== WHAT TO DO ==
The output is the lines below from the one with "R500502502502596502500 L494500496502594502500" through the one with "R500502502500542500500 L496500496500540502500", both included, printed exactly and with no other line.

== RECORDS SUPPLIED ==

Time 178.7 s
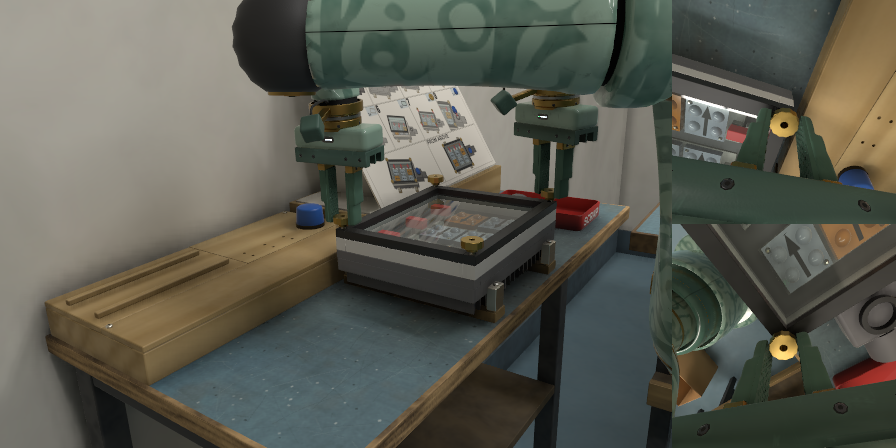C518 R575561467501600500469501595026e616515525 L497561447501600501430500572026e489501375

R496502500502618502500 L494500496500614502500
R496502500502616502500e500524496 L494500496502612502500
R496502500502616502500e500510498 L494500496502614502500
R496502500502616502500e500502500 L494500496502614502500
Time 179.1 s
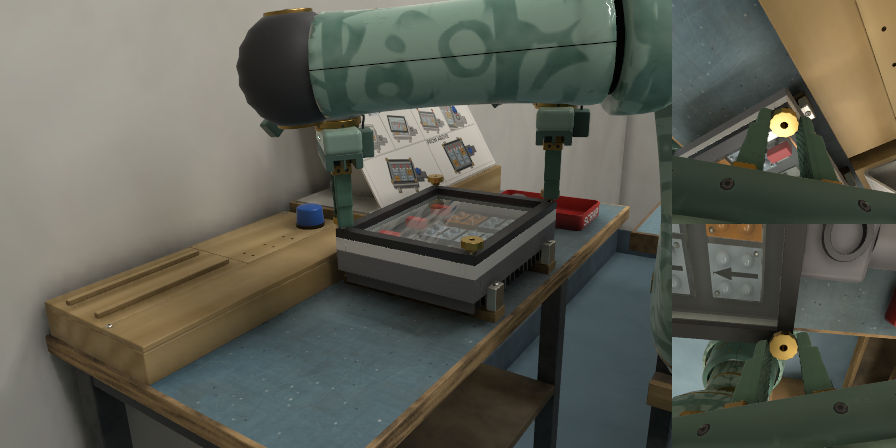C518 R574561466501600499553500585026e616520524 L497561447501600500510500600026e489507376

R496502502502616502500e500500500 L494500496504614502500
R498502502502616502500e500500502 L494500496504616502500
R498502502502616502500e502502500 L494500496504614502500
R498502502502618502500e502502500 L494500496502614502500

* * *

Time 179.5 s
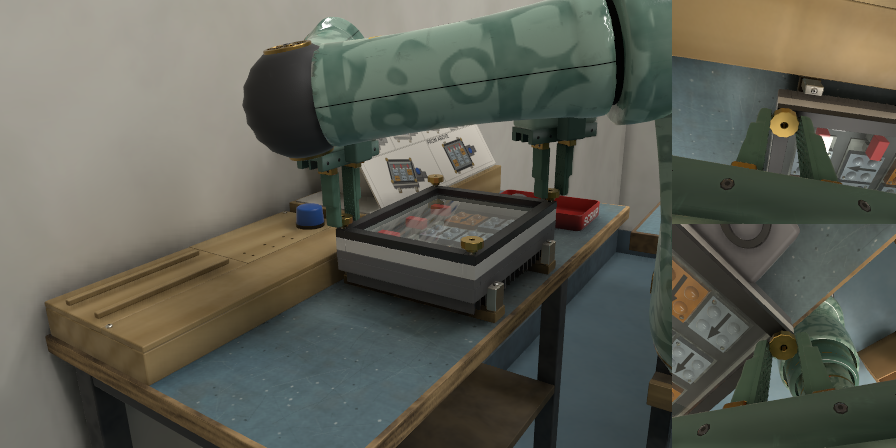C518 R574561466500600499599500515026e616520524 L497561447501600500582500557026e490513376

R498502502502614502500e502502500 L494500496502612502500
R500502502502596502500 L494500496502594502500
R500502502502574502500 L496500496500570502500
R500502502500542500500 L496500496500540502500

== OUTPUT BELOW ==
R500502502502596502500 L494500496502594502500
R500502502502574502500 L496500496500570502500
R500502502500542500500 L496500496500540502500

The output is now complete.